With respect to error handling, the async versions of those functions have an error object (or null when successful) as the callback's first parameter, which is transferred to the .catch method when you promisify it. This allows for natural and built-in error handling. You will observe with the *Sync functions that there is no callback, and, if it errors, you will not receive that error in a helpful way (usually it crashes the app). Here are two examples to illustrate:
Unhelpful.js
const fs = require('fs')
const util = require('util')
const test = fs.readFileSync('./test.js') // spoiler alert: ./test.js doesn't exist
console.log('test:', test) // never runs, because the error thrown is not caught and the process exits :(
/*
Output:
fs.js:113
throw err;
^
Error: ENOENT: no such file or directory, open './test.js'
at Object.openSync (fs.js:434:3)
at Object.readFileSync (fs.js:339:35)
...etc...
*/
Better.js
const fs = require('fs')
const util = require('util')
const readFile = util.promisify(fs.readFile)
;(async function () {
// The catch handler actually returns the error object, so test will hold
// the value/result of the readFile operation whether it succeeds or fails
const test = await readFile('./test.js').catch(err => err instanceof Error ? err : new Error(err))
console.log('test:', test)
// helpful log, as a result:
// test: { [Error: ENOENT: no such file or directory, open './test.js'] errno: -2, code: 'ENOENT', syscall: 'open', path: './test.js' }
})()
So now that I think I understand the situation, let me try to explain my confusion.

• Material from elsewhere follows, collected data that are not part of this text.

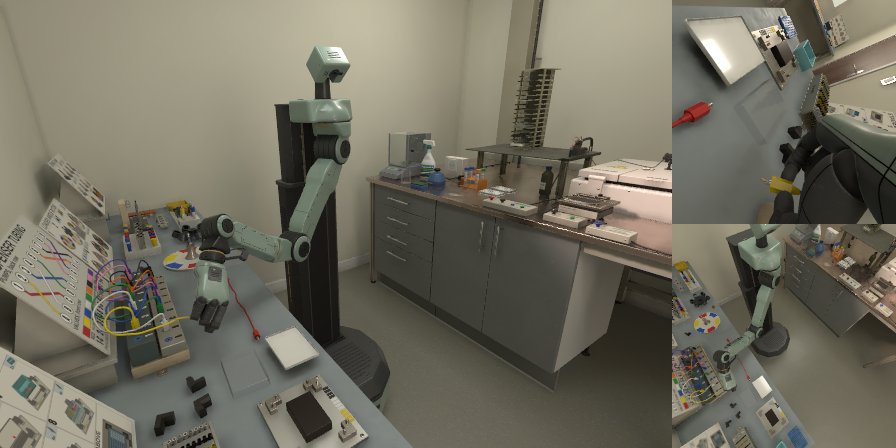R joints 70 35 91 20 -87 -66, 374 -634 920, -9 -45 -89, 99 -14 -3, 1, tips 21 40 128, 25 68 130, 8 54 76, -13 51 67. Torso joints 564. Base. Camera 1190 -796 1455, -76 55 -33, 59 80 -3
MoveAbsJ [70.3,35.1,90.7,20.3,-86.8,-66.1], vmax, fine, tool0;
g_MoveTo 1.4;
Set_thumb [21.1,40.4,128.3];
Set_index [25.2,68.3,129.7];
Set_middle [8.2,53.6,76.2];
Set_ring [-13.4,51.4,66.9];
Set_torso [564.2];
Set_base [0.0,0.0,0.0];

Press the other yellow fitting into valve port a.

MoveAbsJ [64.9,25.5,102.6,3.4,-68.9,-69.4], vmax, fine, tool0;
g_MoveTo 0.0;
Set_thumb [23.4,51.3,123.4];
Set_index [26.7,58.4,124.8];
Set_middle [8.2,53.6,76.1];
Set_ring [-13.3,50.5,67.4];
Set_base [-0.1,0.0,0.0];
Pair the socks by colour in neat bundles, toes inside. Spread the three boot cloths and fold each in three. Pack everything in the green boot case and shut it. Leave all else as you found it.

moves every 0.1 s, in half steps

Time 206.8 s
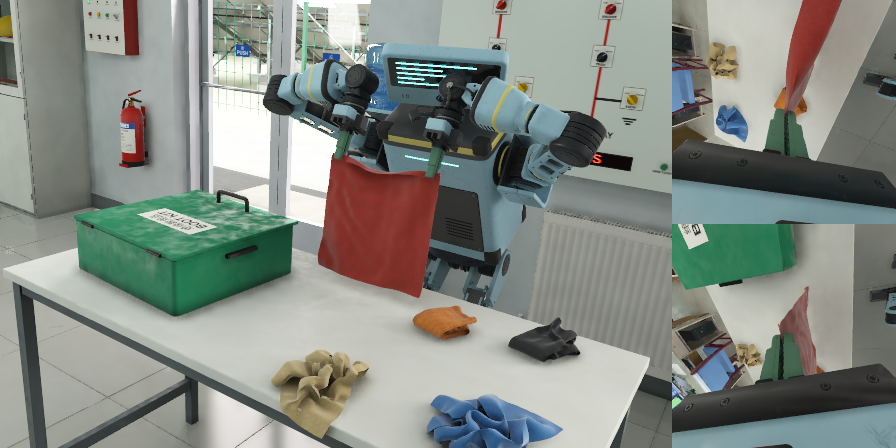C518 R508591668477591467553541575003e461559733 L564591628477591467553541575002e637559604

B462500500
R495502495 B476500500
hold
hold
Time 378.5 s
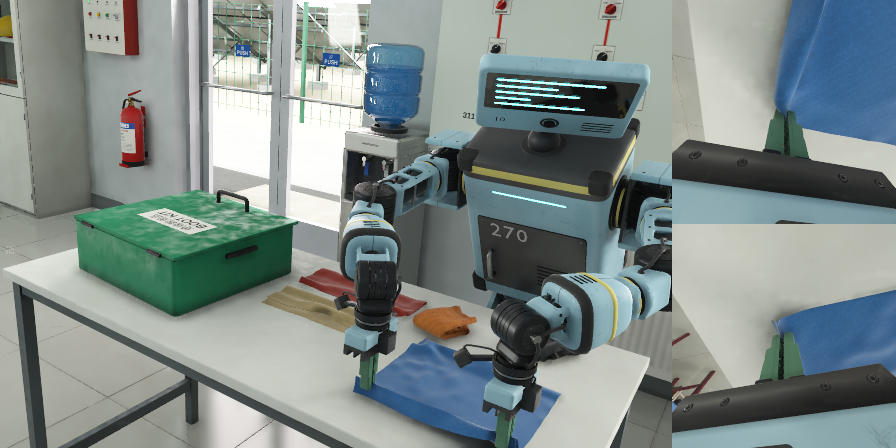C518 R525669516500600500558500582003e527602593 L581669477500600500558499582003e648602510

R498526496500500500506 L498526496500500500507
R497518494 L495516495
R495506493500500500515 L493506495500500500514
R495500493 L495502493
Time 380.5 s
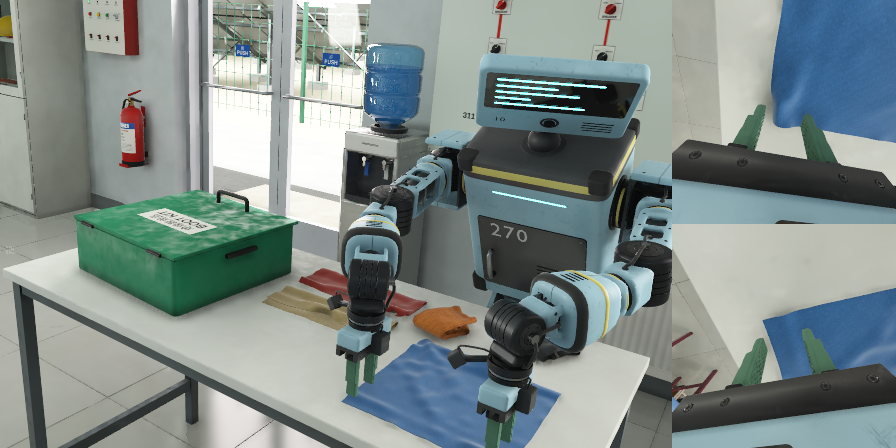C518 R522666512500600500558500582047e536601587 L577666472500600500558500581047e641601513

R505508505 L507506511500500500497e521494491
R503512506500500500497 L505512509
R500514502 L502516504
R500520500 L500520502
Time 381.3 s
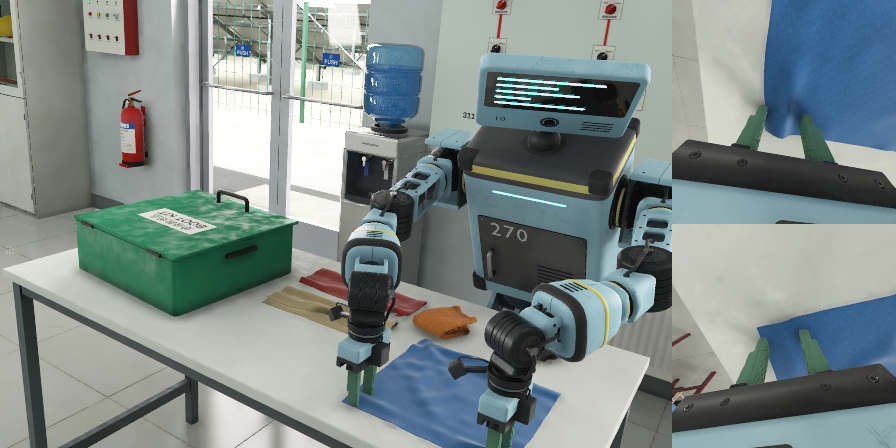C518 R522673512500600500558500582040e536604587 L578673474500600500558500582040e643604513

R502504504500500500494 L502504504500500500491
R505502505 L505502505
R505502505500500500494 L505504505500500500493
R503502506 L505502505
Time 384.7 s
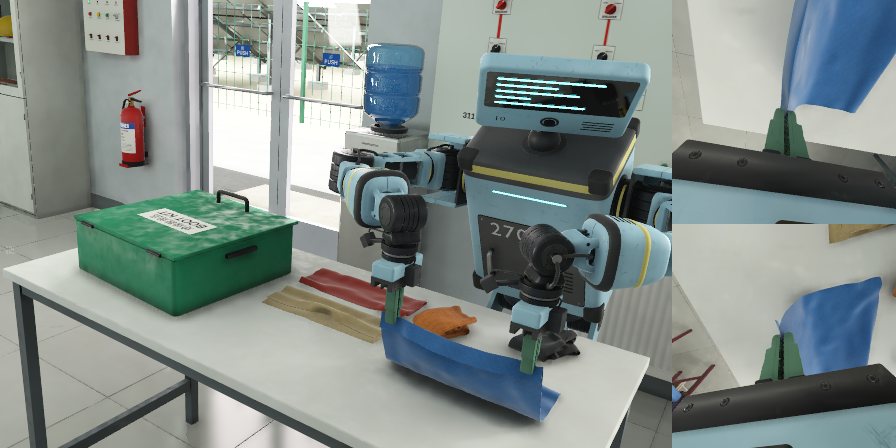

I had thought V8 or nodejs maintained a list of runnable threads even if only one was ever running at a given time. Also I assued that that async functions created a new thread. Thus if that thread was blocked, no problem, because some other runabble thread would be swapped in.
From what people have posted, I now am given to believe that there is only one thread (at least visible to the programmer), so blocking anywhere (whether or not there are coroutines/async functions) blocks everywhere.